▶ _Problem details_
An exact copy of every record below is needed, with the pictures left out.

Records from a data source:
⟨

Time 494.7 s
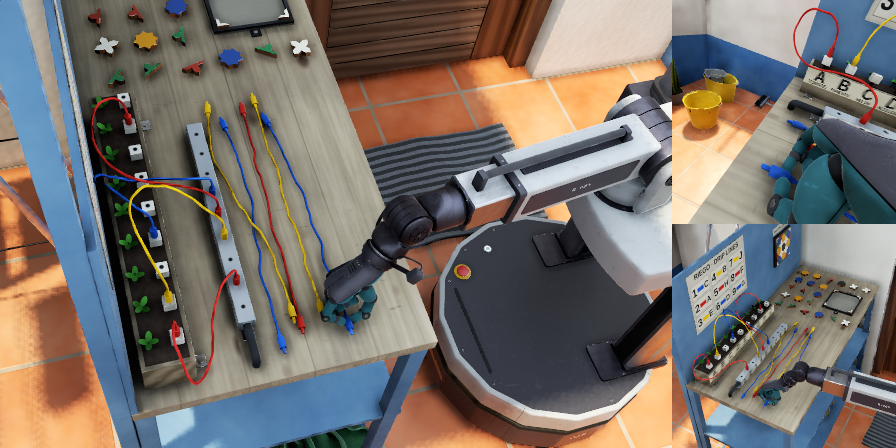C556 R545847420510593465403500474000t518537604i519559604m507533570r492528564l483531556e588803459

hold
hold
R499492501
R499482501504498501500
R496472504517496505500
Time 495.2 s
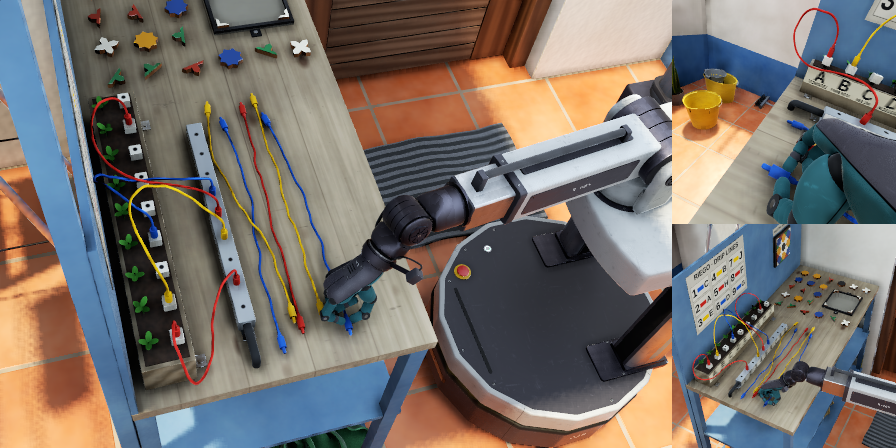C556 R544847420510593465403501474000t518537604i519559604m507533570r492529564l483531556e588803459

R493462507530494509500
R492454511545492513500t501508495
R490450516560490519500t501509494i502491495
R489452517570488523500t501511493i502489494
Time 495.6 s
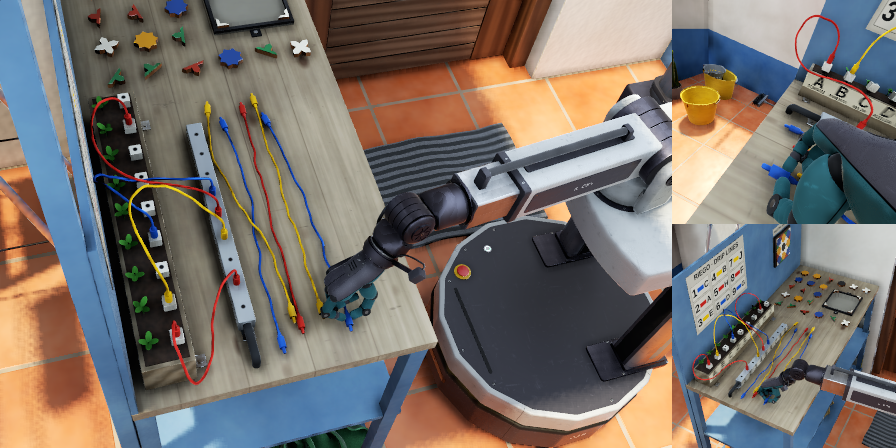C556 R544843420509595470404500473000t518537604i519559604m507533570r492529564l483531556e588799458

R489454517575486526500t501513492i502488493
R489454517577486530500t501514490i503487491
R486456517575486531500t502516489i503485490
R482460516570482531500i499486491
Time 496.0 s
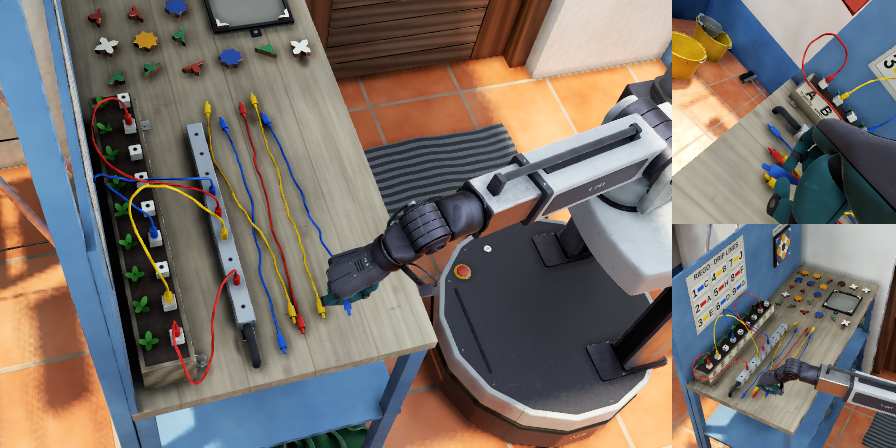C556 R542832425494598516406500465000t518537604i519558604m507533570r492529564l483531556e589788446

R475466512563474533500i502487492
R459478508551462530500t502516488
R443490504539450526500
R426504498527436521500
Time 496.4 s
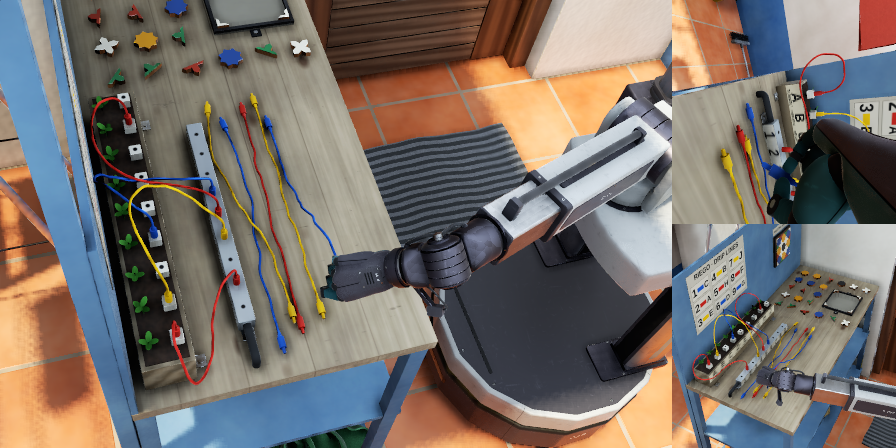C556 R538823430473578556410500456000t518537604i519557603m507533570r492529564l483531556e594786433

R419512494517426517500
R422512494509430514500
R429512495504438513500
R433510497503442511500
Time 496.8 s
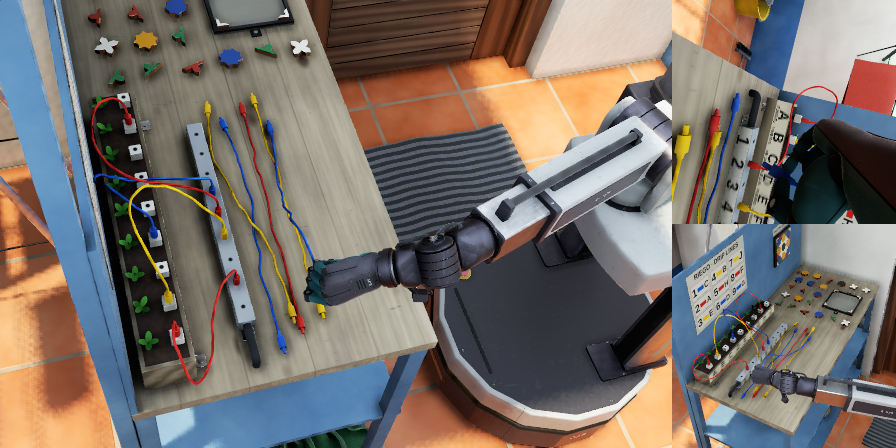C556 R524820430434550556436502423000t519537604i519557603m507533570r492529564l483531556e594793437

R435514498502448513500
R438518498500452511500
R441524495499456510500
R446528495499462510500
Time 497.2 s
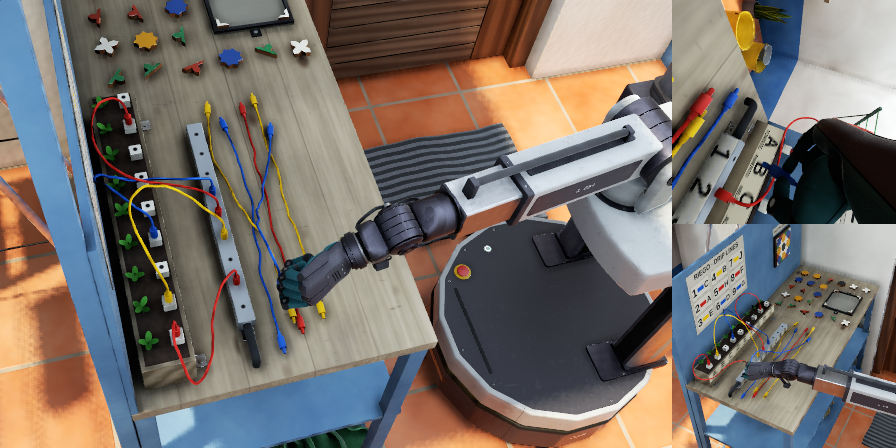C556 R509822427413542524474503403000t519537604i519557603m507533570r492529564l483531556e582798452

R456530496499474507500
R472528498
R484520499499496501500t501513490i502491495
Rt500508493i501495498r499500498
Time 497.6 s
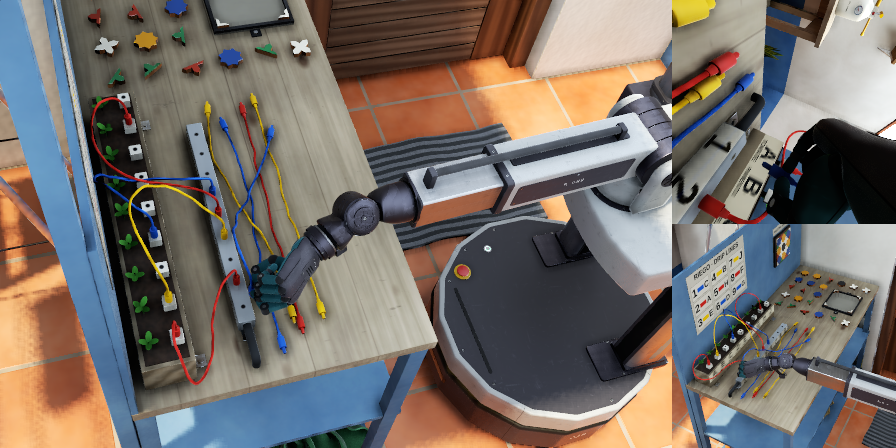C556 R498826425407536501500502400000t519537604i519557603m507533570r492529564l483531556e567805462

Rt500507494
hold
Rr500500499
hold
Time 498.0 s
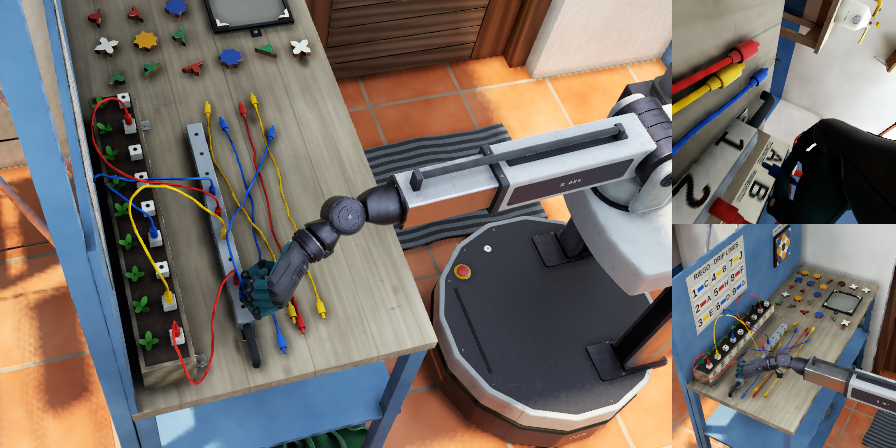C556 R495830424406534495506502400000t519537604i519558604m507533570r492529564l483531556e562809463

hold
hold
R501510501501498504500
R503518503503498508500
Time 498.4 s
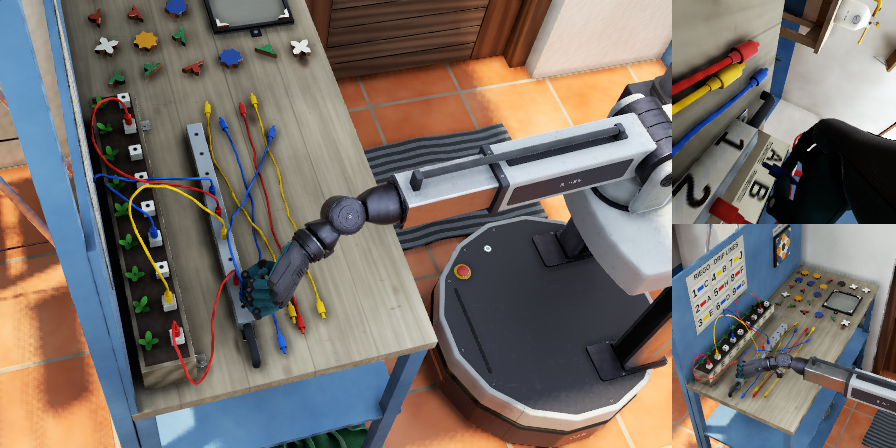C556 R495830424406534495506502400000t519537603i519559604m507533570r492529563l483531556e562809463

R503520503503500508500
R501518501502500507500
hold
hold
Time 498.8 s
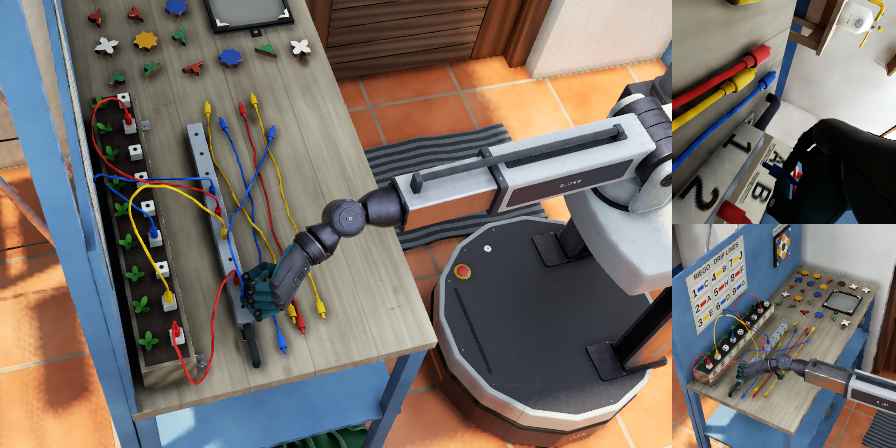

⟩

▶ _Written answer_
Time 494.7 s
C556 R545847420510593465403500474000t518537604i519559604m507533570r492528564l483531556e588803459

hold
hold
R499492501
R499482501504498501500
R496472504517496505500
Time 495.2 s
C556 R544847420510593465403501474000t518537604i519559604m507533570r492529564l483531556e588803459

R493462507530494509500
R492454511545492513500t501508495
R490450516560490519500t501509494i502491495
R489452517570488523500t501511493i502489494
Time 495.6 s
C556 R544843420509595470404500473000t518537604i519559604m507533570r492529564l483531556e588799458

R489454517575486526500t501513492i502488493
R489454517577486530500t501514490i503487491
R486456517575486531500t502516489i503485490
R482460516570482531500i499486491
Time 496.0 s
C556 R542832425494598516406500465000t518537604i519558604m507533570r492529564l483531556e589788446

R475466512563474533500i502487492
R459478508551462530500t502516488
R443490504539450526500
R426504498527436521500
Time 496.4 s
C556 R538823430473578556410500456000t518537604i519557603m507533570r492529564l483531556e594786433

R419512494517426517500
R422512494509430514500
R429512495504438513500
R433510497503442511500
Time 496.8 s
C556 R524820430434550556436502423000t519537604i519557603m507533570r492529564l483531556e594793437

R435514498502448513500
R438518498500452511500
R441524495499456510500
R446528495499462510500
Time 497.2 s
C556 R509822427413542524474503403000t519537604i519557603m507533570r492529564l483531556e582798452

R456530496499474507500
R472528498
R484520499499496501500t501513490i502491495
Rt500508493i501495498r499500498
Time 497.6 s
C556 R498826425407536501500502400000t519537604i519557603m507533570r492529564l483531556e567805462

Rt500507494
hold
Rr500500499
hold
Time 498.0 s
C556 R495830424406534495506502400000t519537604i519558604m507533570r492529564l483531556e562809463

hold
hold
R501510501501498504500
R503518503503498508500
Time 498.4 s
C556 R495830424406534495506502400000t519537603i519559604m507533570r492529563l483531556e562809463

R503520503503500508500
R501518501502500507500
hold
hold
Time 498.8 s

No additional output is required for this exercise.